Também os budistas tibetanos têm um ritual que gira à volta de quatro conceitos fundamentais: todas as coisas feitas de outras coisas são impermanentes, o corpo humano é uma coisa feita de outras coisas, a morte do corpo é certa, e a hora da morte é incerta. Os seja, a morte está para além do nosso controlo, conclusão que regressa ao pensamento estoico.

Montaigne, um dos mais importantes filósofos do Renascimento francês, fortemente influenciado pelo estoicismo, disse um dia:
“Privemos a morte da estranheza, frequentemo-la, habituemo-nos a ela. Não tenhamos nada mais que a morte a cada instante. Praticar a morte é praticar a liberdade.”
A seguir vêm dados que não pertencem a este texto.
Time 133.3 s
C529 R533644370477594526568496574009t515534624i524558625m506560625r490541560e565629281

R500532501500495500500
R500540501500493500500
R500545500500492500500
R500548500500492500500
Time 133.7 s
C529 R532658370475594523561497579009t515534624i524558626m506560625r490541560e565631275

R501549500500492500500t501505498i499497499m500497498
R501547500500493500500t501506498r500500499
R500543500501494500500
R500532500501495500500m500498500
O homem que aprendeu a morrer, desaprendeu a ser escravo. Neste ponto compreende-se até que ponto a prática do Memento mori se torna benéfica. Não podemos simplesmente esquecer a possibilidade de um fim, e essa recusa determina o que pensamos e o que fazemos, no sentido de nos dar autonomia e lucidez para sermos fiéis a nós próprios e à realidade que embrulha a existência.
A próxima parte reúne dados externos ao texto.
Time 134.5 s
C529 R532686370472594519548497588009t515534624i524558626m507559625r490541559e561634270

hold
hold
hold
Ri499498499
Muito para além do espúrio e perigoso argumento que a consciência da mortalidade nos permite viver desenfreadamente, como se não houvesse amanhã, as boas razões para encarar a morte de frente multiplicam-se à medida que reflectimos sobre ela. A convivência com uma ideia de término ajuda-nos a descobrir e valorizar os aspectos mais importantes da nossa vida, mas também os detalhes que são frequentemente olvidados. Na imanência da morte podemos sublimar o prazer, mas devemos sobretudo manifestar gratidão. Nada é rotineiro ou normal ou vulgar quando consideramos o milagre da vida, a sua fragilidade, e o seu prazo. Perante a perspectiva do falecimento, é mais fácil deixar de procrastinar e perseguir objectivos que nos trazem verdadeira realização; é mais fácil pedir desculpa a quem ofendemos e é mais fácil perdoar quem nos tem ofendido.
Além disso, lembrar a morte permite-nos sofrer menos quando ela acontece de facto.
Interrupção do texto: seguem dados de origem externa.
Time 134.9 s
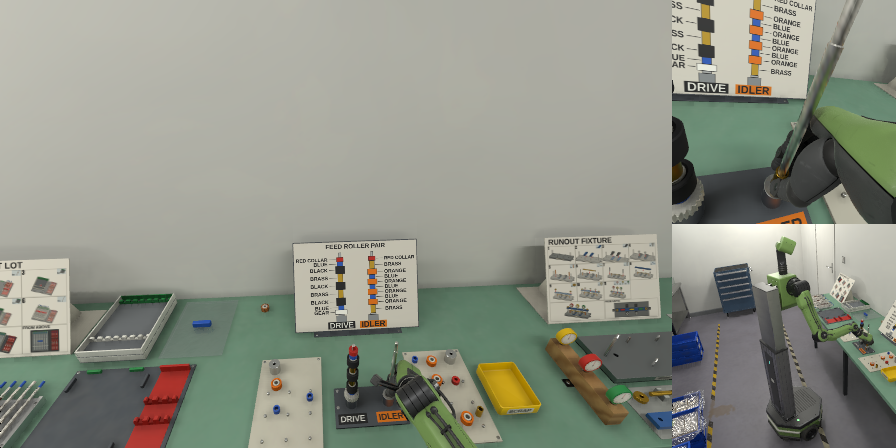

Seria bom que as pessoas do tempo que agora corre, e que por medo da morte reagem a uma gripe com tal pânico que se deixam até envenenar por terapias genéticas experimentais, se reencontrassem com o seu destino último e com a sua condição de mortais, aceitando com naturalidade e paz de espírito a inevitabilidade, e a necessidade, de um fim.
Tanto mais que para nós cristãos, o que termina na morte é o corpo, e não a alma. E desse material invólucro não devemos ser tão ciosos.